Sorbonne Université, CNRS, IBPS, Laboratoire de Biologie Computationnelle et Quantitative (LCQB), 75005, Paris, France.
Université Grenoble Alpes, CNRS, Grenoble INP, LJK, 38000, Grenoble, France.
Sci Data. 2024 Jul 10;11(1):752. doi: 10.1038/s41597-024-03524-5.

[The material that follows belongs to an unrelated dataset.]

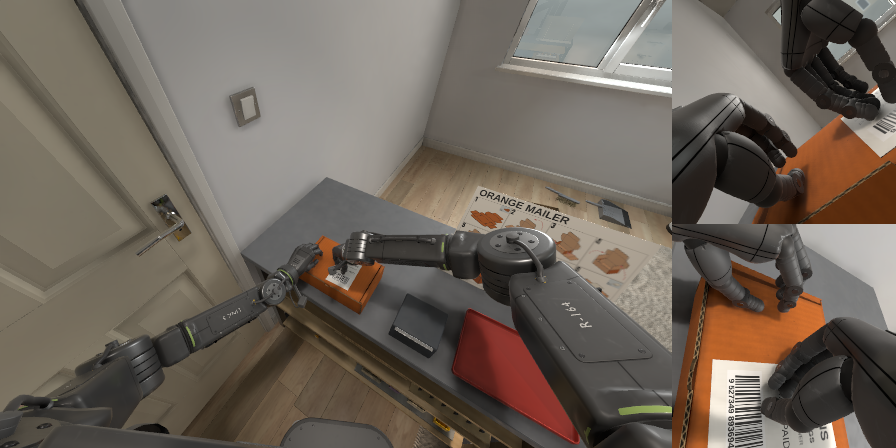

Proteins play a central role in biological processes, and understanding their conformational variability is crucial for unraveling their functional mechanisms. Recent advancements in high-throughput technologies have enhanced our knowledge of protein structures, yet predicting their multiple conformational states and motions remains challenging. This study introduces Dimensionality Analysis for protein Conformational Exploration (DANCE) for a systematic and comprehensive description of protein families conformational variability. DANCE accommodates both experimental and predicted structures. It is suitable for analysing anything from single proteins to superfamilies. Employing it, we clustered all experimentally resolved protein structures available in the Protein Data Bank into conformational collections and characterized them as sets of linear motions. The resource facilitates access and exploitation of the multiple states adopted by a protein and its homologs. Beyond descriptive analysis, we assessed classical dimensionality reduction techniques for sampling unseen states on a representative benchmark. This work improves our understanding of how proteins deform to perform their functions and opens ways to a standardised evaluation of methods designed to sample and generate protein conformations.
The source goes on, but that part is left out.